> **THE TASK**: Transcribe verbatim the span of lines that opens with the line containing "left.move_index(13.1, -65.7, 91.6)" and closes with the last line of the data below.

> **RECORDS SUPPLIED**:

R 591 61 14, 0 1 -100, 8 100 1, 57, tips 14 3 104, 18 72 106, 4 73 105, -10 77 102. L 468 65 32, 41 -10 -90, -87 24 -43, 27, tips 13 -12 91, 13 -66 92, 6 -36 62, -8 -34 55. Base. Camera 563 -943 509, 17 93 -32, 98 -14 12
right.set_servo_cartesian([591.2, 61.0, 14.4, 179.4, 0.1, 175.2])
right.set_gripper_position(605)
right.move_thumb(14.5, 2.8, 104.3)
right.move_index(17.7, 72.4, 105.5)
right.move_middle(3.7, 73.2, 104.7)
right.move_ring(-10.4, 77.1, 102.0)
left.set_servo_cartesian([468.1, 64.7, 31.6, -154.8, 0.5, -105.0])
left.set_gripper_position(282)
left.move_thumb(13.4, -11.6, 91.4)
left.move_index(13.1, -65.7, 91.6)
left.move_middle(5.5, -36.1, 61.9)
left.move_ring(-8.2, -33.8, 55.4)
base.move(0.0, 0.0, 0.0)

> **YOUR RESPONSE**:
left.move_index(13.1, -65.7, 91.6)
left.move_middle(5.5, -36.1, 61.9)
left.move_ring(-8.2, -33.8, 55.4)
base.move(0.0, 0.0, 0.0)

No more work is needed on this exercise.